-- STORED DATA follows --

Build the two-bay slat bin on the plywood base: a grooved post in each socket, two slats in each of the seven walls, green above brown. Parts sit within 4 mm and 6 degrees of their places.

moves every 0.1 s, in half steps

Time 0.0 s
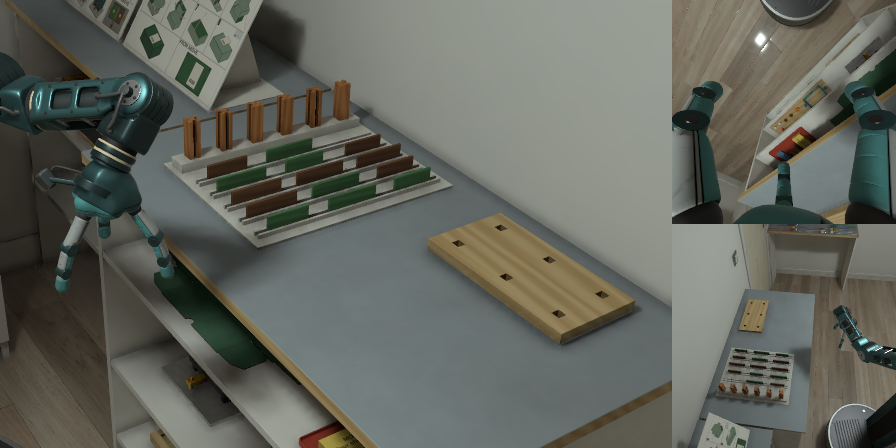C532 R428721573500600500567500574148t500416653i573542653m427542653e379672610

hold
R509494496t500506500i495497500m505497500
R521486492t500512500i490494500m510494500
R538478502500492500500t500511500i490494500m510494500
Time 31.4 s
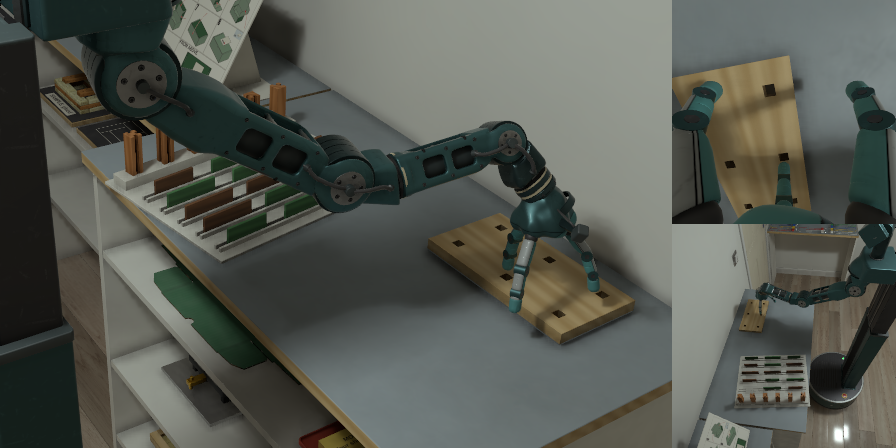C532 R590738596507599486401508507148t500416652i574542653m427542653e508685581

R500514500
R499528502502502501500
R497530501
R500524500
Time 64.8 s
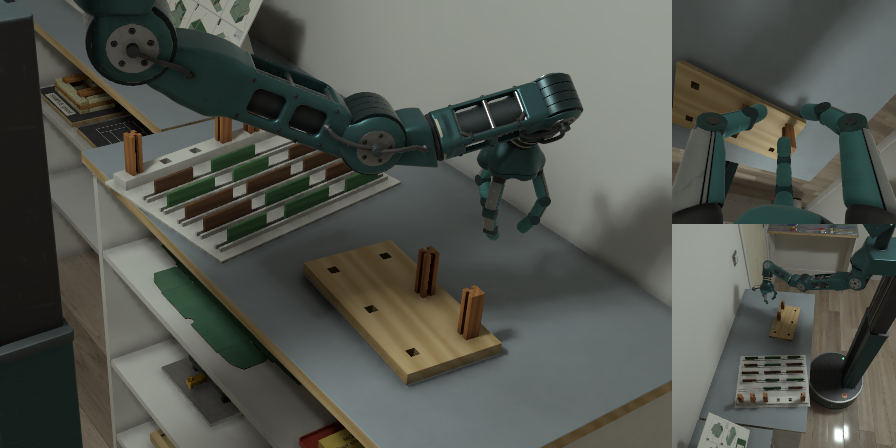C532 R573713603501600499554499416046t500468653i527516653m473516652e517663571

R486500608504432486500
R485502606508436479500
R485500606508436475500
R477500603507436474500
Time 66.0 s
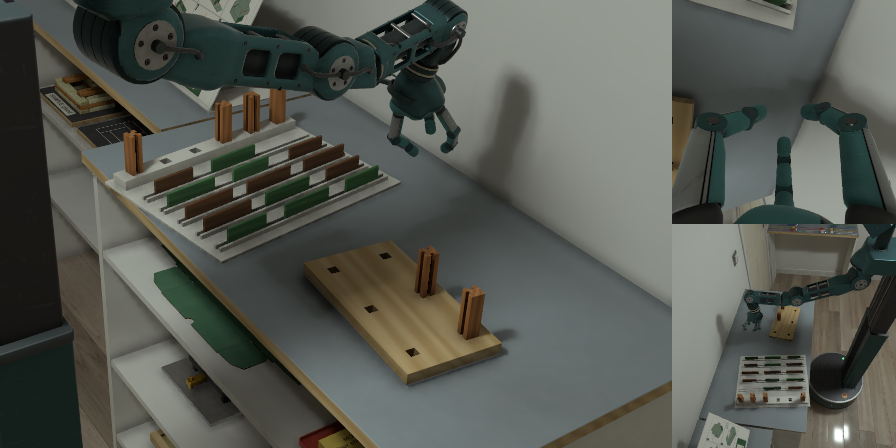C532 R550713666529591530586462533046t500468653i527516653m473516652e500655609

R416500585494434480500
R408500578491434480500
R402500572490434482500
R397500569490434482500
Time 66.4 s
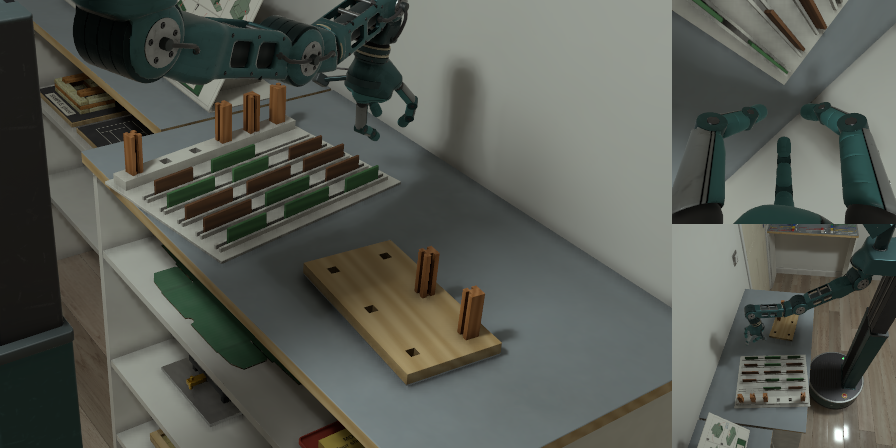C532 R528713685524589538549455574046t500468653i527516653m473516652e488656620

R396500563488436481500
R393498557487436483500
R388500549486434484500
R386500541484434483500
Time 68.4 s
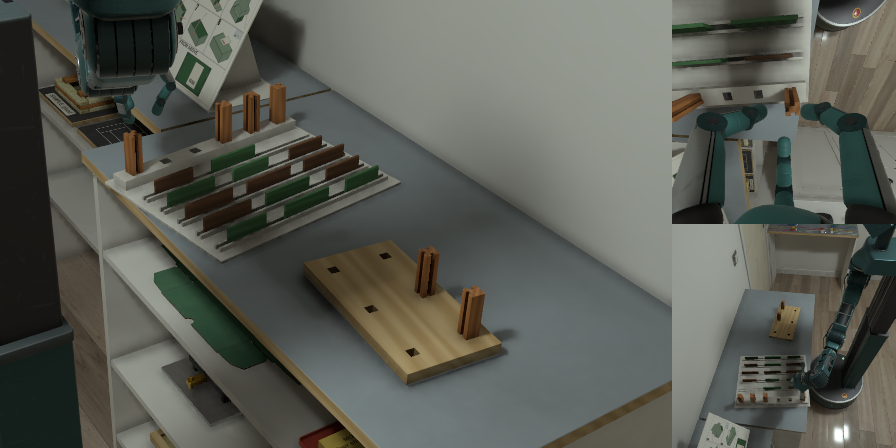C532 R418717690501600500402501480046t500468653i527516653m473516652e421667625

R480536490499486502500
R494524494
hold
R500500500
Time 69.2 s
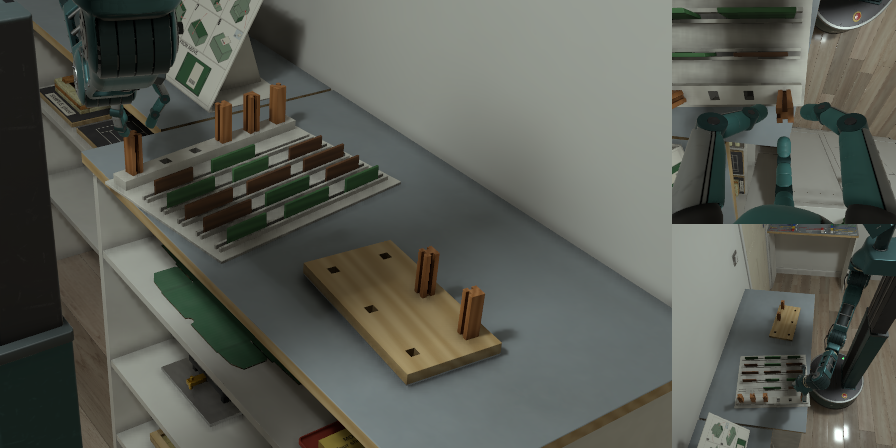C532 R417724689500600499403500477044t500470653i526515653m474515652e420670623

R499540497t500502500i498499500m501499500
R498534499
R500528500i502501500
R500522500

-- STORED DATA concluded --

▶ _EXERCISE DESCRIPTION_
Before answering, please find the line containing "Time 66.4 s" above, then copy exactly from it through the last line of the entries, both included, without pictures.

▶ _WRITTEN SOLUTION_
Time 66.4 s
C532 R528713685524589538549455574046t500468653i527516653m473516652e488656620

R396500563488436481500
R393498557487436483500
R388500549486434484500
R386500541484434483500
Time 68.4 s
C532 R418717690501600500402501480046t500468653i527516653m473516652e421667625

R480536490499486502500
R494524494
hold
R500500500
Time 69.2 s
C532 R417724689500600499403500477044t500470653i526515653m474515652e420670623

R499540497t500502500i498499500m501499500
R498534499
R500528500i502501500
R500522500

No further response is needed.